Операция «Гадюка» (сборник) - Булычев Кир. Страница 113
Буквально через несколько шагов Егор натолкнулся на Дантеса, который торчал посреди зала, задумчиво накручивая на указательный палец светлый локон.
— Ты где пропадал? — строго спросил Дантес, обрадованный тем, что ему подвернулось занятие.
— Меня доктор послал Кюхельбекера найти, — соврал Егор, решив, что так сказать лучше, чем признаться.
— А зачем? — спросил любопытный Дантес.
Егор не успел ответить, как их прервали. Подошла полная рыхлая девица лет двадцати, в очках с одним стеклышком, за ней шел бородатый мужчина с гитарой на ремне через плечо.
— Мальчик, ты поешь Окуджаву? — спросила девица.
— А что? — ответил вопросом Егор.
— Мы расширяем группу, — сообщила девица.
— Оставь его в покое! — прикрикнул на девицу Дантес. — Видишь, что я с ним разговариваю!
— Ах, только не думайте, что я вас испугалась! — сказала девица, но отошла.
— Так зачем тебе понадобился наш канцлер? — спросил Дантес, глядя вслед девице.
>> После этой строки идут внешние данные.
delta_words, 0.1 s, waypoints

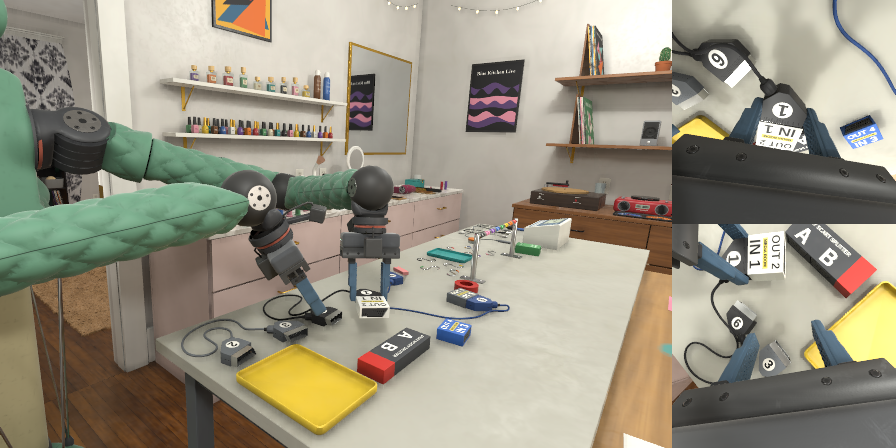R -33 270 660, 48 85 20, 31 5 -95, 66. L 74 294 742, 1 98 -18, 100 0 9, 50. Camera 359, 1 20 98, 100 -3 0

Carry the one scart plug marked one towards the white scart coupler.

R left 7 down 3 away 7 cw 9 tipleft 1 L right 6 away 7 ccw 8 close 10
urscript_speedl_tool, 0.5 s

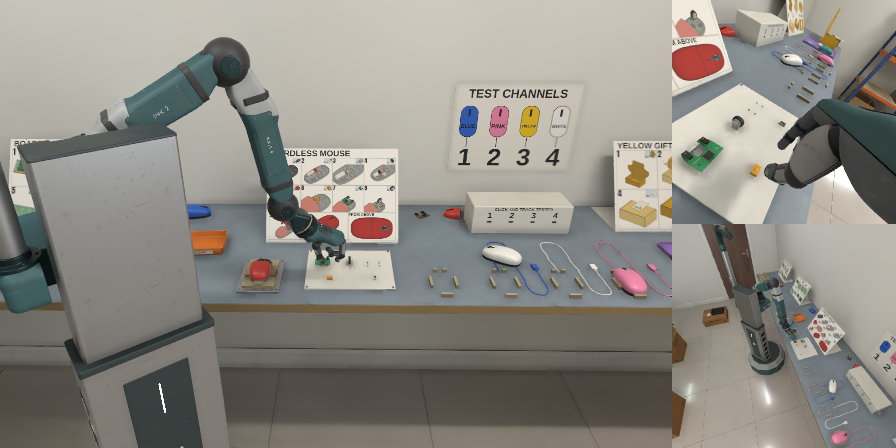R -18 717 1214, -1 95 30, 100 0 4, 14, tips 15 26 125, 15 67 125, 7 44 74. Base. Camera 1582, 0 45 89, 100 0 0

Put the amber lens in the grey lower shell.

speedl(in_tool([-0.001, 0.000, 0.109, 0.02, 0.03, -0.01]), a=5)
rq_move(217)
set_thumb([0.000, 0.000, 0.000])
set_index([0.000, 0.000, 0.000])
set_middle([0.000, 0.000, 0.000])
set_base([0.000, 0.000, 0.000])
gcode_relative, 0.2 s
— Доктор хочет, чтобы он поговорил с Люсей.
— Ах, как это интересно! О чем же?
— Вы лучше сами спросите, — сказал Егор.
— Ну ладно, — миролюбиво сказал Дантес. — Он мне все равно расскажет. Так ты его ищешь?
— Ищу.
— А он на площадь пошел, — сказал Дантес. — Там драка получилась.
Дантес рассмеялся. Он продолжал:
— Народ кинулся пепел собирать. Как остыло, кинулся собирать.
— Какой пепел?
— Ну как же — если набрать пепла от сожженного, то в карты везет и еще много полезного. А у нас давно никого не сжигали… Иди, иди, он там, наводит порядок.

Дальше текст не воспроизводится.